- The Washington Times - Tuesday, March 19, 2013

There’s a certain historic symmetry that we mark the 30th anniversary of President Reagan’s historic unveiling of his Strategic Defense Initiative (SDI) within days of the passing of a man who played a central role in inspiring it. We must take the occasion of celebrating the former to honor the latter: William Van Cleave, an unsung hero of the war for the Free World, and most especially the part of that long and continuing conflict known as the Cold War.

How fitting as well that the same day Mr. Van Cleave died in his Southern California home, the Obama administration was forced publicly to reverse course on its systematic efforts to diminish the direct manifestation of Reagan’s SDI program. Secretary of Defense Chuck Hagel announced on March 15 that the modest array of U.S. missile defenses now in place would be enhanced in the face of a growing threat from the increasingly truculent regime in North Korea. Bill Van Cleave would consider that to be the very least we can do, given Pyongyang’s declaration that it is prepared to launch a nuclear attack against us.

More to the point, as one of the nation’s most long-standing and steadfast supporters of anti-missile systems and the imperative for their deployment in the most comprehensive, effective and efficient manner possible, Mr. Van Cleave probably would have sharply criticized the modest nature of Team Obama’s new initiative. He was the sole critic allowed to testify against the 1972 Anti-Ballistic Missile Treaty, and he would have recognized in the administration’s abiding determination to limit the size and capability of our defenses in deference to Russian opposition, a throwback to that happily now-abrogated accord.

The man who was one of Reagan’s top advisers on national security matters during his successful 1980 campaign for the White House and who served as chairman of the president-elect’s Defense Department transition team would likely have faulted the incumbent president for the several obvious inadequacies of the new anti-missile plans. The 14 additional West Coast interceptor missiles will not come online until 2017 — possibly years after the North Koreans achieve real intercontinental ballistic-missile capabilities. It will probably take even longer to put some on the East Coast. The administration’s own Europe-based blueprint for defending us, announced after Mr. Obama dismantled one laid on by his predecessor, has been scotched — doubtless, to the Kremlin’s delight.

Speaking of the Kremlin, few understood better than Mr. Van Cleave its unchanging character and ambitions. He played an indispensable role in defeating the USSR during the Cold War with his service on what came to be known as “Team B.” In 1976, this group of outside experts known for their clear-eyed warnings about the Soviet threat were invited by then-CIA Director George H.W. Bush to provide a second opinion on the advisability of the official (Team A) policy of appeasement known as “detente.”

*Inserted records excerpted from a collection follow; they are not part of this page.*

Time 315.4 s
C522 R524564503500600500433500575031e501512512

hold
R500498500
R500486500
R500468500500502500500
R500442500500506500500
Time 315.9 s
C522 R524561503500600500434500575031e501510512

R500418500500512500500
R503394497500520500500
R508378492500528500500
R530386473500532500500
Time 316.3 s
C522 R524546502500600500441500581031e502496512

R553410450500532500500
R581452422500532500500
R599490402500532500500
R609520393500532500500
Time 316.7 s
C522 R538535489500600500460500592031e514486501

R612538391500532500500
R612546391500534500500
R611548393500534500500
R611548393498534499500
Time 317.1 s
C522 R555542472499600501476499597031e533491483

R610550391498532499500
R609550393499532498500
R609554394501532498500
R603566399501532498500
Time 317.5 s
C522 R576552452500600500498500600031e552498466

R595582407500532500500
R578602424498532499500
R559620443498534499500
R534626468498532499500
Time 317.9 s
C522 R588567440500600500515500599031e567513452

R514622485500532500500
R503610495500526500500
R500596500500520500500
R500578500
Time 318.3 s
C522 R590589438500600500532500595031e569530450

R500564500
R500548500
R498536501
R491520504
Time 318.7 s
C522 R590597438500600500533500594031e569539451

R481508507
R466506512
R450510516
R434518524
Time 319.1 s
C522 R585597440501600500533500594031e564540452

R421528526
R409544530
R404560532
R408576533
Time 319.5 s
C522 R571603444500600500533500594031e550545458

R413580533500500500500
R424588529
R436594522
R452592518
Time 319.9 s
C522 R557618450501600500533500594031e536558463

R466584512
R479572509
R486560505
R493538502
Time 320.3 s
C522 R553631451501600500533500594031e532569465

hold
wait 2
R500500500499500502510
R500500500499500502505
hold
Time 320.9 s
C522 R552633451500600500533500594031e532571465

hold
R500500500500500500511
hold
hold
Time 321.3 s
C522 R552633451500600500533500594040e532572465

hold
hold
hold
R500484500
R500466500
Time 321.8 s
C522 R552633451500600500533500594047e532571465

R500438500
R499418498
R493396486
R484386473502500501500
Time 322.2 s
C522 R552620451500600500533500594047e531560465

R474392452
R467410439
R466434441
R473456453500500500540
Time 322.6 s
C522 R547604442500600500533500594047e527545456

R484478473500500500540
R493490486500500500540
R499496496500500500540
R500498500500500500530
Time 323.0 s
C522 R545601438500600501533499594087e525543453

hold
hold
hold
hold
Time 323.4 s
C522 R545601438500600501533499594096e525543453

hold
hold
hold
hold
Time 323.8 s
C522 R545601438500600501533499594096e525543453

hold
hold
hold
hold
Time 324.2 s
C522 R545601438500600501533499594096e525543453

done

Reagan fully agreed with Team B’s findings that this policy was dangerous and used them as his platform in the primaries that year against Gerald Ford and Henry Kissinger, and then in the general election four years later against Jimmy Carter. More importantly, he employed the Van Cleavian Team B analysis as the foundation for the strategy for destroying the Soviet Union that he adopted during his first term as president.

Over the years, Mr. Van Cleave contributed mightily to the common defense through his service on various other public- and private-sector commissions and groups, as well. Notably, he was a member of: the American delegation to the U.S.-Soviet Strategic Arms Limitation Talks; the Arms Control and Disarmament Agency’s General Advisory Committee; the storied Committee on the Present Danger; the Independent Working Group on Missile Defense; and the advisory board of the Center for Security Policy. Not least, he was also formerly a Marine.

Mr. Van Cleave’s most enduring legacy, however, is the cohort of extraordinary national security professionals he recruited, inspired and trained over his decades as a professor of defense and security studies, for many years at the University of Southern California and subsequently at Missouri State University. Among the best known of the alumni of his extraordinary pedagogy are former Deputy National Security Adviser J.D. Crouch, incumbent Air Force Secretary Michael Donley, former Assistant Secretary of State Paula DeSutter, former Deputy Assistant Secretary of Defense Keith Payne (who now runs the Van Cleave program in Washington), former National Counterintelligence Executive Michele Van Cleave (Mr. Van Cleave’s ex-wife) and former National Space Council Executive Director Brian Dailey.

Few of those whose lives were touched — and inevitably shaped — by Bill Van Cleave will forget his unflagging patriotism, formidable intellect and extraordinary grasp of history. None will forget his ability to evoke in others a shared passion for the philosophy that that patriotism, intellect and understanding of history commanded, which his friend, Ronald Reagan, dubbed “peace through strength.” These qualities, and Bill’s wry humor and stalwart friendship, will be sorely missed as the nation he loved once again experiments with the doomed and reckless alternative: hoping for peace despite weakness.

Frank J. Gaffney Jr. formerly acted as an assistant secretary of defense under President Reagan. He is president of the Center for Security Policy (SecureFreedom.org), a columnist for The Washington Times and host of the syndicated program Secure Freedom Radio.